Adapting and Implementing the SCALE-UP Approach in Statics, Dynamics, and Multivariable Calculus

Abstract Our team seeks to deliver more effective statics, dynamics, and multivariable calculus instruction through active, student-centered courses and integrated course curricula. These courses were transformed to an inquiry, collaborative learning approach, and were assessed using a mixed method approach. Student performance in the courses and in follow-on courses have been used to measure improvements in concept retention. Conceptual tests (Statics and Dynamics Concept Inventories) were administered before and after each semester of the project, and normalized gains were compared with those for traditional learning environments wherever possible.

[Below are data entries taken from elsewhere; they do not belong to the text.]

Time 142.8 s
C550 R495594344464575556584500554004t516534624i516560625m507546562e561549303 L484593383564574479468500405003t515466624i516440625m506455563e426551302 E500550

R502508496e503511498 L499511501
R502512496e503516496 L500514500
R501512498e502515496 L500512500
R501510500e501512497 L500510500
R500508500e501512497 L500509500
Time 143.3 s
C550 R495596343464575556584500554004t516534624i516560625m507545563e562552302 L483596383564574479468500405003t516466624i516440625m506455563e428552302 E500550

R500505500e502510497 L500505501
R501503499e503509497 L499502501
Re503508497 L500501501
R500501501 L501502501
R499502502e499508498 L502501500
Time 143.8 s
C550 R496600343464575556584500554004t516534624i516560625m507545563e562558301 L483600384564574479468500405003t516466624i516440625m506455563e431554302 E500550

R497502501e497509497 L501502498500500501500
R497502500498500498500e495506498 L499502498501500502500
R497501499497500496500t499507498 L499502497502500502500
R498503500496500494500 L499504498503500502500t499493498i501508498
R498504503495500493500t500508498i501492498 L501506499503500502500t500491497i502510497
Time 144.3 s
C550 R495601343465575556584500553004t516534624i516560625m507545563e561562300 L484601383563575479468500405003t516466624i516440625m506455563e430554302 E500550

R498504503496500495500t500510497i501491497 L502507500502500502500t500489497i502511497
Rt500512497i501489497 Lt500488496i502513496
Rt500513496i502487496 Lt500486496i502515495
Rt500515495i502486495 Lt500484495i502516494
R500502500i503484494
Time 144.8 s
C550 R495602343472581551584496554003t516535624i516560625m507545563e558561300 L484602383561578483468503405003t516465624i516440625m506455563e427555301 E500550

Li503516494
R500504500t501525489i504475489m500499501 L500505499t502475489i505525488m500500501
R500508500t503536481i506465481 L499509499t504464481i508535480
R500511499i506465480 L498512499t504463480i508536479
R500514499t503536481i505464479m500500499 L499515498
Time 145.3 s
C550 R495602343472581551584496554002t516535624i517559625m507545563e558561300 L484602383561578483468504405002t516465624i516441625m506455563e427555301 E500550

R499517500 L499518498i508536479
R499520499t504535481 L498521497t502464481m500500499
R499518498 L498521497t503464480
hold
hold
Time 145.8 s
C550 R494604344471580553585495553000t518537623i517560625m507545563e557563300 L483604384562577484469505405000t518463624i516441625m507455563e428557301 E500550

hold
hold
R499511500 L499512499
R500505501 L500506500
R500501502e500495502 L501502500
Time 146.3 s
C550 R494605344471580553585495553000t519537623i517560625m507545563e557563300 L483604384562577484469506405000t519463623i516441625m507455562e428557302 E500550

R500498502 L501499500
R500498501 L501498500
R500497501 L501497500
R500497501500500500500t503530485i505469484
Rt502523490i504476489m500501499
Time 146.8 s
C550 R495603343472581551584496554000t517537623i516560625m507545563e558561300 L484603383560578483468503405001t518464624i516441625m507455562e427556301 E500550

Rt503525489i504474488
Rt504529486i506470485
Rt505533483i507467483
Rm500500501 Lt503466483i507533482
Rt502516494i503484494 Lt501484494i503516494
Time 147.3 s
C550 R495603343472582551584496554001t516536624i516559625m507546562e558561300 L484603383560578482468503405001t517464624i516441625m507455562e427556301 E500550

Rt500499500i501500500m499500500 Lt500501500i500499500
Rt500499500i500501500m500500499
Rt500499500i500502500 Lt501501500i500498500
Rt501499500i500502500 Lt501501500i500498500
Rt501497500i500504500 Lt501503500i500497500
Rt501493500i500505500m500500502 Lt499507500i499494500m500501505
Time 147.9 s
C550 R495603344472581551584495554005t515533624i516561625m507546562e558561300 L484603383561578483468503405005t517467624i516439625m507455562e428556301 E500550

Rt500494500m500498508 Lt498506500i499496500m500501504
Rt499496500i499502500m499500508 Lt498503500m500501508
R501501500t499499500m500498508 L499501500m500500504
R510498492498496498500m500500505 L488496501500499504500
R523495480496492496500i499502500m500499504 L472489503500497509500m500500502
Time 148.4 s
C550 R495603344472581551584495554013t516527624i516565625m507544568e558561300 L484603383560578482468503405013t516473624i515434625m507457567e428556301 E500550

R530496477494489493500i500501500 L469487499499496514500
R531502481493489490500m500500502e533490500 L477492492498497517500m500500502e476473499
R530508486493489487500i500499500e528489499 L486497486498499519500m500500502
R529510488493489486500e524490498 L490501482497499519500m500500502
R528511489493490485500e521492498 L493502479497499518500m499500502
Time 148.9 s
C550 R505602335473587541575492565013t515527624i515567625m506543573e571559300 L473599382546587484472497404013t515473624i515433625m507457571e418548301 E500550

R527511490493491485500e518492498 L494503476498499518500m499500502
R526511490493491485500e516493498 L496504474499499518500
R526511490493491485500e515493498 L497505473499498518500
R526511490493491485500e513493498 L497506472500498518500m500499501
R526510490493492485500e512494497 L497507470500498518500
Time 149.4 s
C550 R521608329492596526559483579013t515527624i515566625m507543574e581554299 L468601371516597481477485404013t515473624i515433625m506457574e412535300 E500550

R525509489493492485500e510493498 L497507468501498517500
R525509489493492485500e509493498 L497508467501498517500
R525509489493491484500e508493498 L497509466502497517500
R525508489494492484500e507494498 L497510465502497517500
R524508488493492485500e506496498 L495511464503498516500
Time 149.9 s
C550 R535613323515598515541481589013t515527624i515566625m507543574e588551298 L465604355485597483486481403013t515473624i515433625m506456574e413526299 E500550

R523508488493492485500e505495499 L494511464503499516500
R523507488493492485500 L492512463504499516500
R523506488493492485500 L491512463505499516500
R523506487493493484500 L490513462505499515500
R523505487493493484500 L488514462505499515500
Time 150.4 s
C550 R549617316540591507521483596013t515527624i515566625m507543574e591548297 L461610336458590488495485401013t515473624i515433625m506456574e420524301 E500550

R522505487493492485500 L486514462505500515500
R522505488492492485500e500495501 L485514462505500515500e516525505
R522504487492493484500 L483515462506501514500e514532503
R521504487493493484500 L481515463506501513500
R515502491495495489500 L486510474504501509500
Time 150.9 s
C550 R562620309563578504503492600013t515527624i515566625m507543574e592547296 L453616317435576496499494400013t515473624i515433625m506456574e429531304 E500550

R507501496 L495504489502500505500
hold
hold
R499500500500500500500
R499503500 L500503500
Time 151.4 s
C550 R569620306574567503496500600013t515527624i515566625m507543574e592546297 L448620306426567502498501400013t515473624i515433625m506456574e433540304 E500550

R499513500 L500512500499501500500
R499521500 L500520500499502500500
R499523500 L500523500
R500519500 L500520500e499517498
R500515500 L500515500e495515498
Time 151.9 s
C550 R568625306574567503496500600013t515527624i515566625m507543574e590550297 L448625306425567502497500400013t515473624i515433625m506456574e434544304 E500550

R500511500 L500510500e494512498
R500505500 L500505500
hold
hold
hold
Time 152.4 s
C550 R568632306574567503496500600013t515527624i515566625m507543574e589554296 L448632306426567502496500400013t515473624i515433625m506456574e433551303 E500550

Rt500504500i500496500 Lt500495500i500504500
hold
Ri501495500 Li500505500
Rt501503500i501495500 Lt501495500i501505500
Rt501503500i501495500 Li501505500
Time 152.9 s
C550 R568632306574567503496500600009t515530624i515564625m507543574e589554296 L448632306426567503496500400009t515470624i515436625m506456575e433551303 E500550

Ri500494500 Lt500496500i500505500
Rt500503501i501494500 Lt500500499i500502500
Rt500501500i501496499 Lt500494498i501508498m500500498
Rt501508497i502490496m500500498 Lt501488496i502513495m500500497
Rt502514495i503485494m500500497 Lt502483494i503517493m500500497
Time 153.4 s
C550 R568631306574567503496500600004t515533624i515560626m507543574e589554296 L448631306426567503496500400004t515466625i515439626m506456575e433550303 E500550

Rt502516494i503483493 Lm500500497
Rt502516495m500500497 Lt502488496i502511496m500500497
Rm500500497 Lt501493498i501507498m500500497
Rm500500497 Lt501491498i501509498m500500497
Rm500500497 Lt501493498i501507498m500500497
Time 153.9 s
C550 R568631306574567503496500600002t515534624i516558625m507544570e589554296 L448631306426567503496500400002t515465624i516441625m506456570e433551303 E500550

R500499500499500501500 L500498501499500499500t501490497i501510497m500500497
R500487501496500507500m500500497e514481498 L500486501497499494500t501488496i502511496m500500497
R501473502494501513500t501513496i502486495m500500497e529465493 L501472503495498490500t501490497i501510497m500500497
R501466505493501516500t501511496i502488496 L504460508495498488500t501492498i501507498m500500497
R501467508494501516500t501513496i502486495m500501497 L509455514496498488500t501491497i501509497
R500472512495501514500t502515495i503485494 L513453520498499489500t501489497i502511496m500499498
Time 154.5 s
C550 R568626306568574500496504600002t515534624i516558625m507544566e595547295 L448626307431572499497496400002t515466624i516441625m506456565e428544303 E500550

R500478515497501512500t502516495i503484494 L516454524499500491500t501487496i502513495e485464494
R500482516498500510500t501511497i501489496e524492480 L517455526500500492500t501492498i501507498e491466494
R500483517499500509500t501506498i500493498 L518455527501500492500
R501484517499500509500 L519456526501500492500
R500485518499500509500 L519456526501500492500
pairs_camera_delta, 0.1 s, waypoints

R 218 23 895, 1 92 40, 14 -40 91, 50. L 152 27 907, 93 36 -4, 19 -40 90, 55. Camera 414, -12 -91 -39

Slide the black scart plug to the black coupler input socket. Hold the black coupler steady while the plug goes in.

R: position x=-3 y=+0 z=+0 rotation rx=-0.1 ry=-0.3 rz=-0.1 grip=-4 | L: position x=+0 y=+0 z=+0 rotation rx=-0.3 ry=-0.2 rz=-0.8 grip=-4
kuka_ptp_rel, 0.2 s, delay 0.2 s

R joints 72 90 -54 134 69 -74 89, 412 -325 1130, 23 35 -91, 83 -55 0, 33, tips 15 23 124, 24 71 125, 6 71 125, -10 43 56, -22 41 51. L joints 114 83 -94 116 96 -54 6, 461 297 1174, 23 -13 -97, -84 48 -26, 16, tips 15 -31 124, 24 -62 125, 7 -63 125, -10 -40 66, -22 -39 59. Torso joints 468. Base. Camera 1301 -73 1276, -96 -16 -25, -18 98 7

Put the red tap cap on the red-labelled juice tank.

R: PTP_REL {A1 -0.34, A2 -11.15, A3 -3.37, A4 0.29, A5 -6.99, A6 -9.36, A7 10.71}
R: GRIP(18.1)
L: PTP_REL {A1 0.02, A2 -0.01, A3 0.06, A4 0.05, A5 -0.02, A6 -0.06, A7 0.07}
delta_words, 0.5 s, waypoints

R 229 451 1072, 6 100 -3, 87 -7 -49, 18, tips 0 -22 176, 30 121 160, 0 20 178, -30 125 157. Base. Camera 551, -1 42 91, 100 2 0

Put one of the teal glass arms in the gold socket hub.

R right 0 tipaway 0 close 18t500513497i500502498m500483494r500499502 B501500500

Improvements in statics concept comprehension and course performance indicators demonstrate the project's success. Learning activities for the statics-dynamics courses integrated material from multivariable calculus, and vice-versa, which is unique and beneficial. Students are selecting courses taught in our student-centered environment over traditional formats, as they gain a reputation as being more challenging yet rewarding courses. Classroom renovations to accommodate active and cooperative learning through studio environments have been completed in seven classrooms at our institution (Clemson University), indicating administrative support for these pedagogical innovations, and faculty willingness to practice active learning in studio environments.

Introduction

We are in the third year of implementing active and collaborative learning in second-year engineering mechanics and mathematics courses at Clemson University as part of a CCLI Phase 1 grant. This approach is modeled after Beichner and colleagues’ Student-Centered Activities for Large Enrollment Undergraduate Programs (SCALE-UP) method1. An integrated statics and dynamics course for Mechanical Engineers, one section of statics for other engineering disciplines, and a simultaneous multivariable calculus course were taught using the adapted SCALE-UP method. Although the approach has been studied in physics courses, it has not been validated in engineering courses, until this study. We have examined the effectiveness of this pedagogical approach through student performance indicators, and through feedback from students and faculty. We also addressed the professional development needs of instructors to deliver student-centered course materials effectively, through workshops and course support materials.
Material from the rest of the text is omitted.